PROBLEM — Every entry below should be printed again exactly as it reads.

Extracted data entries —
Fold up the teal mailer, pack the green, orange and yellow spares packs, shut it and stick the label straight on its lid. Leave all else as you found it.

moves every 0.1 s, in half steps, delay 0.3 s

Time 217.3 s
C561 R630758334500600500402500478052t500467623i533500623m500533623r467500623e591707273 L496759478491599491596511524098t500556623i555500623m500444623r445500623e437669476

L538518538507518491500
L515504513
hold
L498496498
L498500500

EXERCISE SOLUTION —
Fold up the teal mailer, pack the green, orange and yellow spares packs, shut it and stick the label straight on its lid. Leave all else as you found it.

moves every 0.1 s, in half steps, delay 0.3 s

Time 217.3 s
C561 R630758334500600500402500478052t500467623i533500623m500533623r467500623e591707273 L496759478491599491596511524098t500556623i555500623m500444623r445500623e437669476

L538518538507518491500
L515504513
hold
L498496498
L498500500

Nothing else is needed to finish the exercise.